Meskipun aku menyadari bahwa bentang hidupku ini tidak pernah memiliki pinggiran yang lurus sempurna layaknya sebuah kertas pabrikan, dan tidak pula menyajikan sebuah gambar akhir yang mudah ditebak oleh nalar manusia layaknya sebuah teka-teki silang yang sederhana. Namun, di balik semua keabstrakan itu, setiap jengkal perpindahan tempat yang kualami, setiap helai wajah orang baru yang singgah dalam hidupku, dan setiap serpihan kegagalan tragis yang kemudian berhasil kuperbaiki dengan sisa-sisa tenaga, sesungguhnya adalah potongan-potongan puzzle unik yang sangat berharga. Potongan-potongan distorsi itulah yang pada akhirnya membuat bentangan gambar besar dari kanvas hidupku menjelma jauh lebih bernilai, estetik, dan berharga tinggi, jika dibandingkan dengan sebuah bentuk instan yang sejak dari awal mula penciptaannya sudah terlengkapi dalam keadaan utuh tanpa cacat.

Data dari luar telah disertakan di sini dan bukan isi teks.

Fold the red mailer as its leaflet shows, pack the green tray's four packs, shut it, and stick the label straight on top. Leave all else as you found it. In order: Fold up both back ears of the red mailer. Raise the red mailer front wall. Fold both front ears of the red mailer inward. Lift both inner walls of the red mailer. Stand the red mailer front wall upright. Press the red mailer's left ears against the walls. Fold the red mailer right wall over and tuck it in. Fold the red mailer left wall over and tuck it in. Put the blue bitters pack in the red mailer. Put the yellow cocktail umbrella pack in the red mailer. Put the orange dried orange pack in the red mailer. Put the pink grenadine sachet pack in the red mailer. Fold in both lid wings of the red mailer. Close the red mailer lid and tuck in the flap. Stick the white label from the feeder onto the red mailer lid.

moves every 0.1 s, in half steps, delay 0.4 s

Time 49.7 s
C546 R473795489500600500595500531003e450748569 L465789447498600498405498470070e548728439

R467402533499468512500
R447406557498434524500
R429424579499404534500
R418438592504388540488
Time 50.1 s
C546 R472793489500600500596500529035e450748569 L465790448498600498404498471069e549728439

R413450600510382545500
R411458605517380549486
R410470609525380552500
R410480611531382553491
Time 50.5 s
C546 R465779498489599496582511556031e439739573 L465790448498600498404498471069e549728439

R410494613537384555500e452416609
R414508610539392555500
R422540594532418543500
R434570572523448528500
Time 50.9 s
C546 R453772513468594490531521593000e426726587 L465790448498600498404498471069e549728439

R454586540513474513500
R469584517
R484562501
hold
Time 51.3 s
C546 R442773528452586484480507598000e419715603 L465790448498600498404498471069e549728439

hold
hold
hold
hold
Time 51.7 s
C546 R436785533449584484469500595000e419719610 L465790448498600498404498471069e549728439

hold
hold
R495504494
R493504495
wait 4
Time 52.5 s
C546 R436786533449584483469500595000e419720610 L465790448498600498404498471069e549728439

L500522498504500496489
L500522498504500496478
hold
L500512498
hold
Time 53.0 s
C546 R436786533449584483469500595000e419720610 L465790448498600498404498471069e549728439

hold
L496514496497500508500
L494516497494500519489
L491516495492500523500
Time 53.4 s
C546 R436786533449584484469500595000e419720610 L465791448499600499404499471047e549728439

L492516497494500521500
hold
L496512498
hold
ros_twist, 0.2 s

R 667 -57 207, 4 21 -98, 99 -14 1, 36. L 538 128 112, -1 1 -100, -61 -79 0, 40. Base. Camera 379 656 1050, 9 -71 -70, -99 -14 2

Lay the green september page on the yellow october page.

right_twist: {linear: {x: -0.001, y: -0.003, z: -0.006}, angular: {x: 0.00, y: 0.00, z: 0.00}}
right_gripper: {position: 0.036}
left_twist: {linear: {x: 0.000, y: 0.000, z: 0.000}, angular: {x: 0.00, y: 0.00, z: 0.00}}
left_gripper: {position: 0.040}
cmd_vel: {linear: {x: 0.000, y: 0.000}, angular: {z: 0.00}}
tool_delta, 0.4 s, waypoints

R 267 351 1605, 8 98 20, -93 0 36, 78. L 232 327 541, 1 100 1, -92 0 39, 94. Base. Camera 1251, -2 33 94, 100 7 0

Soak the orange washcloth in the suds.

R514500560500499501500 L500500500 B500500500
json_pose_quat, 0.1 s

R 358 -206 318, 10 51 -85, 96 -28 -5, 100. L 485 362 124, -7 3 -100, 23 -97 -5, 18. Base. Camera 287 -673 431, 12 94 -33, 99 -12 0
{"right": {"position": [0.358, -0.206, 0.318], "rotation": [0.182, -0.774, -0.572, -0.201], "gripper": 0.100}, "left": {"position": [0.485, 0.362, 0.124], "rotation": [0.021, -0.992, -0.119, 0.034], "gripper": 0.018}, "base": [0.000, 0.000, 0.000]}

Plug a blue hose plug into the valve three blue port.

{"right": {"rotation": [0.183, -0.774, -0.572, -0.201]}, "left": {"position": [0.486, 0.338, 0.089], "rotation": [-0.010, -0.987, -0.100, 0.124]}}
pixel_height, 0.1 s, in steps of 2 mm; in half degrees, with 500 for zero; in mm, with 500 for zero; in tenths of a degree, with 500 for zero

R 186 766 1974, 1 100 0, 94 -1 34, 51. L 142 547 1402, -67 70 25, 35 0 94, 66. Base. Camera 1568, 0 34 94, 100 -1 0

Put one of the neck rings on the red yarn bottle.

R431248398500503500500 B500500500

Kini, dengan dada yang lapang dan kepala yang tegak, aku menerima dengan penuh rasa syukur semua fragmen masa yang pernah terukir di dalam lembaran hidupku. Aku menerima dengan tulus kehadiran orang-orang yang pernah melintasi jalanku, serta segala macam bentuk pelajaran hidup yang terurai rumit darinya.
Penerimaan ini jugalah yang akhirnya membuka tabir penutup mataku, sehingga aku mampu melihat sisa-sisa detail kecil dari kebaikan alam semesta. Yang pada masa-masa sebelumnya sama sekali tidak mampu kutangkap oleh indra penglihatanku karena ukurannya yang terlalu raksasa, terlalu megah, dan seringkali memecah fokus perhatianku ke segala arah. Begitulah halnya jika aku merenungi kembali jalinan benang merah dari kehadiran orang-orang luar biasa yang sengaja dimunculkan oleh takdir untuk bergerak membersamai, menopang, dan mewarnai jalannya hidupku selama ini.